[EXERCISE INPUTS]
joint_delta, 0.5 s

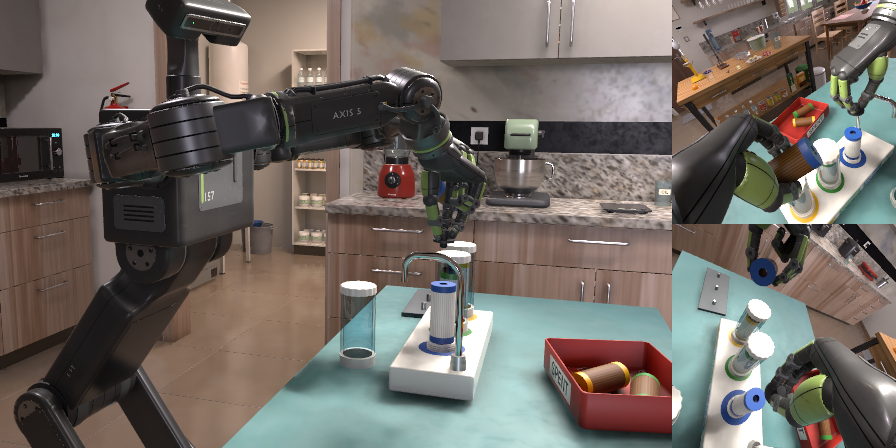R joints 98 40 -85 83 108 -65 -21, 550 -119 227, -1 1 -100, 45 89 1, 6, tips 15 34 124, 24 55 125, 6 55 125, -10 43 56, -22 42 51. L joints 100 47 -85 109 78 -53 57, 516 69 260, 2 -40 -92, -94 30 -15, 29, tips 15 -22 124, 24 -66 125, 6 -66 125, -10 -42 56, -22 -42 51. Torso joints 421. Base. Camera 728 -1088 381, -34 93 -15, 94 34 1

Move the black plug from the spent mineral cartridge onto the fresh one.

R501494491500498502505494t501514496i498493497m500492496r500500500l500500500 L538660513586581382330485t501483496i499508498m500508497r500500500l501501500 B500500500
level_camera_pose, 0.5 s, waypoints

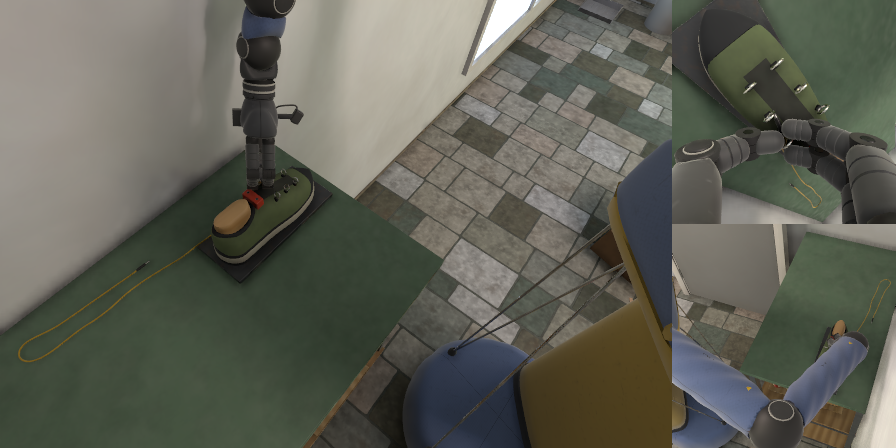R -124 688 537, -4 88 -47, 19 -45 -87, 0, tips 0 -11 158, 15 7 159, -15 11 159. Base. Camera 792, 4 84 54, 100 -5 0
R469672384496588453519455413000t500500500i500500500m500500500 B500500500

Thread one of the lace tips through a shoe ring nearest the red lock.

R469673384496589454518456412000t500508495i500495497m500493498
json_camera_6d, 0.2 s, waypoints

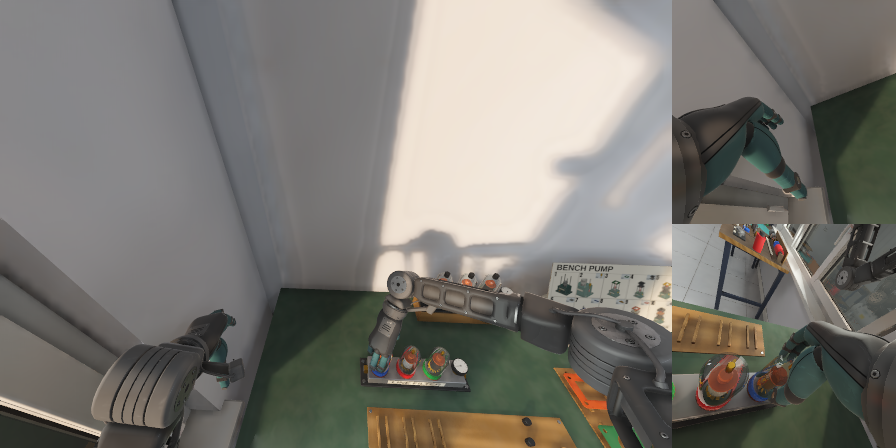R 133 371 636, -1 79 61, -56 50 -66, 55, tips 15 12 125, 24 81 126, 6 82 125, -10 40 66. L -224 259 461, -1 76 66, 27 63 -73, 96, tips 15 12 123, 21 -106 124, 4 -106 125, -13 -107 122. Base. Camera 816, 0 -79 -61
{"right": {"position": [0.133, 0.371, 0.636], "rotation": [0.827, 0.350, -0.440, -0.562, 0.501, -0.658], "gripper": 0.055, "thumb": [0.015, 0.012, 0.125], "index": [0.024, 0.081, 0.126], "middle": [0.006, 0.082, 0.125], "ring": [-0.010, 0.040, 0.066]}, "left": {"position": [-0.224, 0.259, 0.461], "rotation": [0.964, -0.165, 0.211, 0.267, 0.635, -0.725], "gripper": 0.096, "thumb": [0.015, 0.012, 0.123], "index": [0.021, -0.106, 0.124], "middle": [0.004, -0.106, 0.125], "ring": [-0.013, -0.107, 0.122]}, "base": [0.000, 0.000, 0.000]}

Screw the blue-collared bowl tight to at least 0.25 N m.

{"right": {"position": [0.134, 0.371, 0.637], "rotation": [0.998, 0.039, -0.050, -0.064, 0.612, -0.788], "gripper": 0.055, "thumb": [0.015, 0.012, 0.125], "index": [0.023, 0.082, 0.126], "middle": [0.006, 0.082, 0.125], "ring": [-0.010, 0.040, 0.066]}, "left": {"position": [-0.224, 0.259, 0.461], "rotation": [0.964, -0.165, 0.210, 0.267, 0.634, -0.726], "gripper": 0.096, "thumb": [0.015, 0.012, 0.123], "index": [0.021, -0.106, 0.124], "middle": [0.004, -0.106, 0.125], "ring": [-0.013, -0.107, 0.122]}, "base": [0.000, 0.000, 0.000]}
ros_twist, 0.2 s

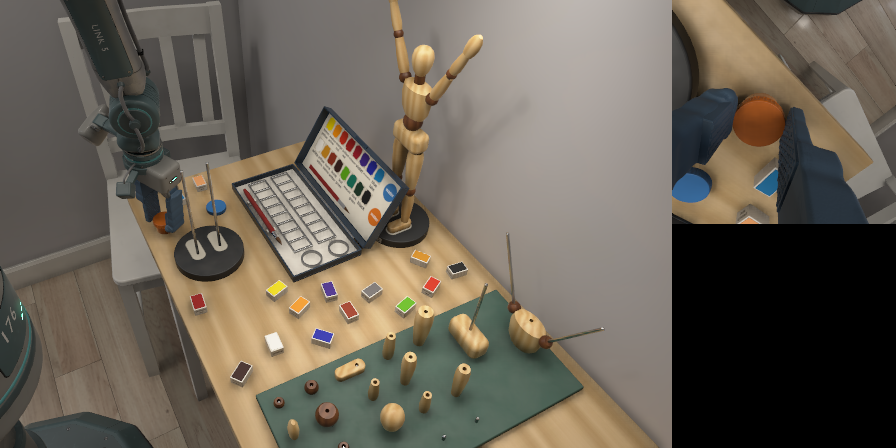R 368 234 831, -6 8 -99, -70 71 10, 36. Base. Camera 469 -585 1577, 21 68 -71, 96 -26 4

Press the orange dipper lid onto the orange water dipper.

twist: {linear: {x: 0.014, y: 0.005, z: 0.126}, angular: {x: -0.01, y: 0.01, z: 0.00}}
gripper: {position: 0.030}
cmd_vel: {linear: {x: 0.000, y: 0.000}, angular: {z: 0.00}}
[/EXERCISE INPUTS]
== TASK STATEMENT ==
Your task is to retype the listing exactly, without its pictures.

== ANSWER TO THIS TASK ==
joint_delta, 0.5 s

R joints 98 40 -85 83 108 -65 -21, 550 -119 227, -1 1 -100, 45 89 1, 6, tips 15 34 124, 24 55 125, 6 55 125, -10 43 56, -22 42 51. L joints 100 47 -85 109 78 -53 57, 516 69 260, 2 -40 -92, -94 30 -15, 29, tips 15 -22 124, 24 -66 125, 6 -66 125, -10 -42 56, -22 -42 51. Torso joints 421. Base. Camera 728 -1088 381, -34 93 -15, 94 34 1

Move the black plug from the spent mineral cartridge onto the fresh one.

R501494491500498502505494t501514496i498493497m500492496r500500500l500500500 L538660513586581382330485t501483496i499508498m500508497r500500500l501501500 B500500500
level_camera_pose, 0.5 s, waypoints

R -124 688 537, -4 88 -47, 19 -45 -87, 0, tips 0 -11 158, 15 7 159, -15 11 159. Base. Camera 792, 4 84 54, 100 -5 0
R469672384496588453519455413000t500500500i500500500m500500500 B500500500

Thread one of the lace tips through a shoe ring nearest the red lock.

R469673384496589454518456412000t500508495i500495497m500493498
json_camera_6d, 0.2 s, waypoints

R 133 371 636, -1 79 61, -56 50 -66, 55, tips 15 12 125, 24 81 126, 6 82 125, -10 40 66. L -224 259 461, -1 76 66, 27 63 -73, 96, tips 15 12 123, 21 -106 124, 4 -106 125, -13 -107 122. Base. Camera 816, 0 -79 -61
{"right": {"position": [0.133, 0.371, 0.636], "rotation": [0.827, 0.350, -0.440, -0.562, 0.501, -0.658], "gripper": 0.055, "thumb": [0.015, 0.012, 0.125], "index": [0.024, 0.081, 0.126], "middle": [0.006, 0.082, 0.125], "ring": [-0.010, 0.040, 0.066]}, "left": {"position": [-0.224, 0.259, 0.461], "rotation": [0.964, -0.165, 0.211, 0.267, 0.635, -0.725], "gripper": 0.096, "thumb": [0.015, 0.012, 0.123], "index": [0.021, -0.106, 0.124], "middle": [0.004, -0.106, 0.125], "ring": [-0.013, -0.107, 0.122]}, "base": [0.000, 0.000, 0.000]}

Screw the blue-collared bowl tight to at least 0.25 N m.

{"right": {"position": [0.134, 0.371, 0.637], "rotation": [0.998, 0.039, -0.050, -0.064, 0.612, -0.788], "gripper": 0.055, "thumb": [0.015, 0.012, 0.125], "index": [0.023, 0.082, 0.126], "middle": [0.006, 0.082, 0.125], "ring": [-0.010, 0.040, 0.066]}, "left": {"position": [-0.224, 0.259, 0.461], "rotation": [0.964, -0.165, 0.210, 0.267, 0.634, -0.726], "gripper": 0.096, "thumb": [0.015, 0.012, 0.123], "index": [0.021, -0.106, 0.124], "middle": [0.004, -0.106, 0.125], "ring": [-0.013, -0.107, 0.122]}, "base": [0.000, 0.000, 0.000]}
ros_twist, 0.2 s

R 368 234 831, -6 8 -99, -70 71 10, 36. Base. Camera 469 -585 1577, 21 68 -71, 96 -26 4

Press the orange dipper lid onto the orange water dipper.

twist: {linear: {x: 0.014, y: 0.005, z: 0.126}, angular: {x: -0.01, y: 0.01, z: 0.00}}
gripper: {position: 0.030}
cmd_vel: {linear: {x: 0.000, y: 0.000}, angular: {z: 0.00}}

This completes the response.